La respuesta no es 'ahorra' ni 'paga', es un orden. Primero un mini-colchón para no recaer en deuda al primer imprevisto; luego la deuda cara con todo, porque ningún ahorro común paga lo que una tarjeta cobra; y después el fondo completo e invertir. Aquí está el marco y el criterio numérico para decidir tu caso.

Por Sergio Brito · Actualizado el

Balanza con monedas, la decisión entre ahorrar o pagar deudas
Foto: Pexels

La respuesta honesta a “¿primero ahorro o pago mis deudas?” no es una ni la otra: es un orden.
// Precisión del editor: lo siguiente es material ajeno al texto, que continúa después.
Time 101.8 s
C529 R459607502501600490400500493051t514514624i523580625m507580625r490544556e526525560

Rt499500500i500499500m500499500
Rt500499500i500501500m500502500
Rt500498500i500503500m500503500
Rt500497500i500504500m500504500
Ahorrar y pagar no compiten, se acomodan en una secuencia que evita el error más común, que es hacer todo a medias y no terminar nada.
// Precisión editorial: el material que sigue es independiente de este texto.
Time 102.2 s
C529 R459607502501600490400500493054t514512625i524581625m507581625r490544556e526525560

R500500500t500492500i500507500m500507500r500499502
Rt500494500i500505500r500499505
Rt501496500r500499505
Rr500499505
La secuencia es esta: primero un colchón mínimo, luego la deuda cara con todo, y al final el fondo completo más la inversión. Vamos por partes, porque el orden es justo lo que la mayoría se salta.

Por qué es un orden y no una elección

Cuando lo planteas como “ahorrar o pagar”, te obligas a un falso dilema. Si ahorras todo, tu deuda cara sigue cobrando intereses que se comen tu progreso. Si pagas todo, quedas sin un peso de reserva y el primer imprevisto te devuelve a pedir prestado.

La salida no es elegir un bando: es hacer las dos cosas, pero en el momento correcto de cada una. Ese es todo el truco.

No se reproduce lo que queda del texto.